= DT-Manie =

Set of rules that addresses a problem in the correct spelling of Dutch

DT-Manie is a set of rules that addresses a problem in the correct spelling of Dutch.

==Background==

Dutch writers face a problem in determining the correct verb endings. Should they write ‘d’, ‘dd’, ‘t’, ‘tt’ or ‘dt’? This cannot be made out by the sound of the spoken word; antwoord and antwoordt sound the same, and so do antwoorden and antwoordden. This caused numerous problems in schools and when writing official correspondence, for instance job applications, owing to the bad impression made by failure to apply the correct spelling.

As can be seen in these examples, the endings of these Dutch verbs alter according to the tense, person, number etc., and it was this rule that gave rise to spelling difficulties for children and adults alike as 'd', 'dt', and 't' in final positions are all pronounced as /t/.
1. ik antwoord (I answer),
2. jij antwoordt (you answer),
3. antwoord jij? (answer you = do you answer?),
4. hij/zij antwoordt (he/she answers),
5. ik/jij/hij heb/heeft geantwoord (I / you / he have / has answered),
6. ik/jij/hij antwoordde (I / you / he answered; dd pronounced as /d/),
7. antwoord! (answer!),
8. antwoordt! (answer! said to more than one person - archaic),
9. antwoorden (to answer; d pronounced as /d/),
10. de beantwoorde vraag (the answered question; d pronounced as /d/).
11. The situation was further complicated in the archaic language:
  - gij hadt geantwoord (thou hadst answered; gij is now mostly used regionally or in biblical language)
  - dat hij antwoorde! (that he may answer; the subjunctive is now usually restricted to set idioms)

==Solution==
A solution was found in the Department of Linguistics at K.U.Leuven, in 1991 by Jeannine Beeken.

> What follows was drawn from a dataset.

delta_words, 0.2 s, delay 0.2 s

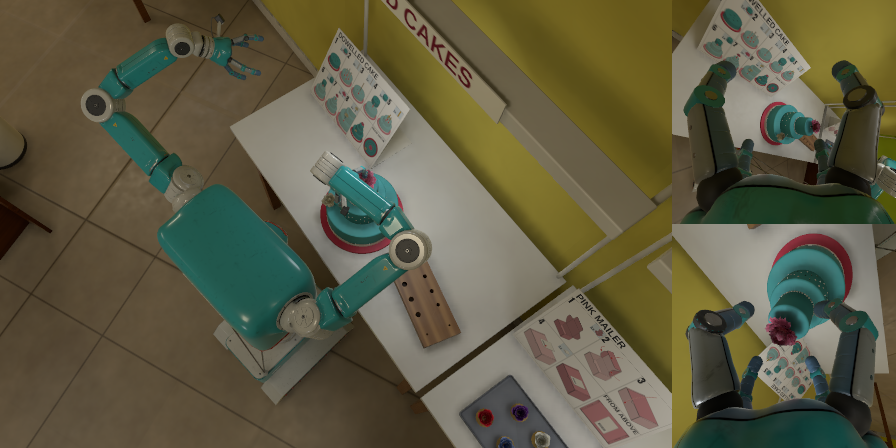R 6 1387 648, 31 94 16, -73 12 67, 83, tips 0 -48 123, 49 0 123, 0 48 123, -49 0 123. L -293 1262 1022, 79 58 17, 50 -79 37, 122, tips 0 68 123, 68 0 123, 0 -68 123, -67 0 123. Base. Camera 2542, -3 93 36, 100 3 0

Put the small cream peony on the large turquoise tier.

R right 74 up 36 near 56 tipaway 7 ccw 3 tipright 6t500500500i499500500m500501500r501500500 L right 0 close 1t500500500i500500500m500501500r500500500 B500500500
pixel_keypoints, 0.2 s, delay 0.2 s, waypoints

She developed a minimal set of rules giving the enquirer the opportunity to answer only a few questions to identify the correct ending. As a visualised algorithm, DT-Manie always gives the user the correct answer, as long as all of the yes/no-questions are answered correctly. It gives all the correct spellings for each Dutch verb for all moods, tenses, persons and numbers. It presents a simple solution for the most notorious spelling problem in Dutch, i.e. how to spell verbs ending in /t/, which is also known as the ‘DT rule’.

DT-Manie Booklet p.3. 1992.

==Media interest==
A leaflet called ‘DT Mania’ was printed for more than 100,000 Flemish secondary-school pupils. When the spelling algorithm was announced in the 8 o’clock news, however, thousands of people phoned in to obtain one or more copies of the leaflet, resulting in a breakdown of the phone system in the whole city of Leuven. Because the hospitals, fire brigade and police etc. could no longer be reached by phone, a special news edition was broadcast later that evening, asking people to dial two phone numbers only, which had been specially set up for the occasion. During the first week of its appearance, more than half a million copies were posted free of charge.

==Bibliography==
- BEEKEN, J. (1990, 1991) DT-Manie: een spellingsalgoritme voor werkwoordsvormen (DT-Manie: a spelling algorithm for forms of verbs), 14/11, Eekhoutcentrum Kortrijk.
- BEEKEN, J. & D. SPEELMAN (1995) DT-Manie 1.0 (software), Wolters, Leuven.
- DRIESSENS, Koen. (1992) 'Het is beter de regels te kennen dan ze te wijzigen', Het Belang Van Limburg, 8 Mei, p. 43.
- D, W. (1992) 'Handig vouwblaadje moet dt-fouten uitroeien De theedrinker leest DT-manie', Het Volk/DNG, p. 7.
- S.(1992) 'DT-Manie', Klasse. No.25 Mei, p. 34.